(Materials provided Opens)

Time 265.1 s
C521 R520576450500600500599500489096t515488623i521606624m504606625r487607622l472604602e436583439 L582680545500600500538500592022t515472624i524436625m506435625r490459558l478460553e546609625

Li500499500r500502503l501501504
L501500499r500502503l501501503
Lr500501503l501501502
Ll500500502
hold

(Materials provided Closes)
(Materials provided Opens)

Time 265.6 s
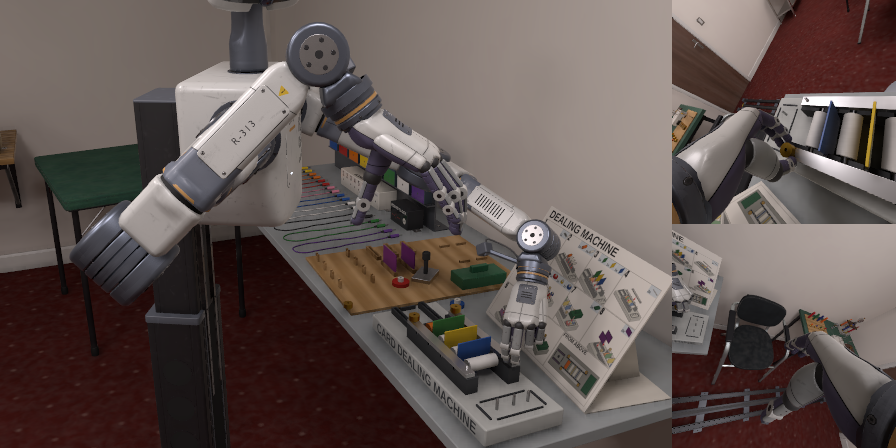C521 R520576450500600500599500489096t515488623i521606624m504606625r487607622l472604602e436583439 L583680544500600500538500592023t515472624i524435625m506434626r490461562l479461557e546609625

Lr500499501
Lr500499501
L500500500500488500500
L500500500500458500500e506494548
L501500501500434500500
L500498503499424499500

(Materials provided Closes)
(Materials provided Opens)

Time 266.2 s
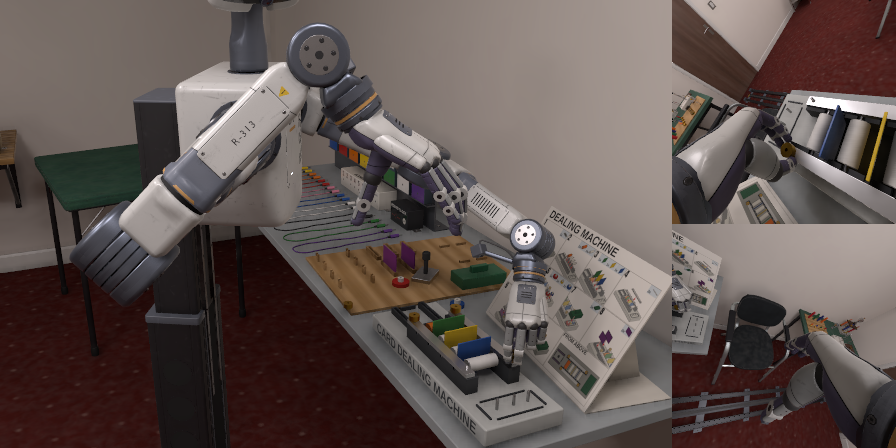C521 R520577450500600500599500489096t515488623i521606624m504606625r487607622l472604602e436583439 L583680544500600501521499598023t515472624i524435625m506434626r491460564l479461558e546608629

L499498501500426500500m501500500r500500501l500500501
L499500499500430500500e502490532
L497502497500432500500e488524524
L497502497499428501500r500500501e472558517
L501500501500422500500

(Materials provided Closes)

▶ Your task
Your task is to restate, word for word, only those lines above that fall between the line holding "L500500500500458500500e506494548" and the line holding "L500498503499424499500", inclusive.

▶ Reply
L500500500500458500500e506494548
L501500501500434500500
L500498503499424499500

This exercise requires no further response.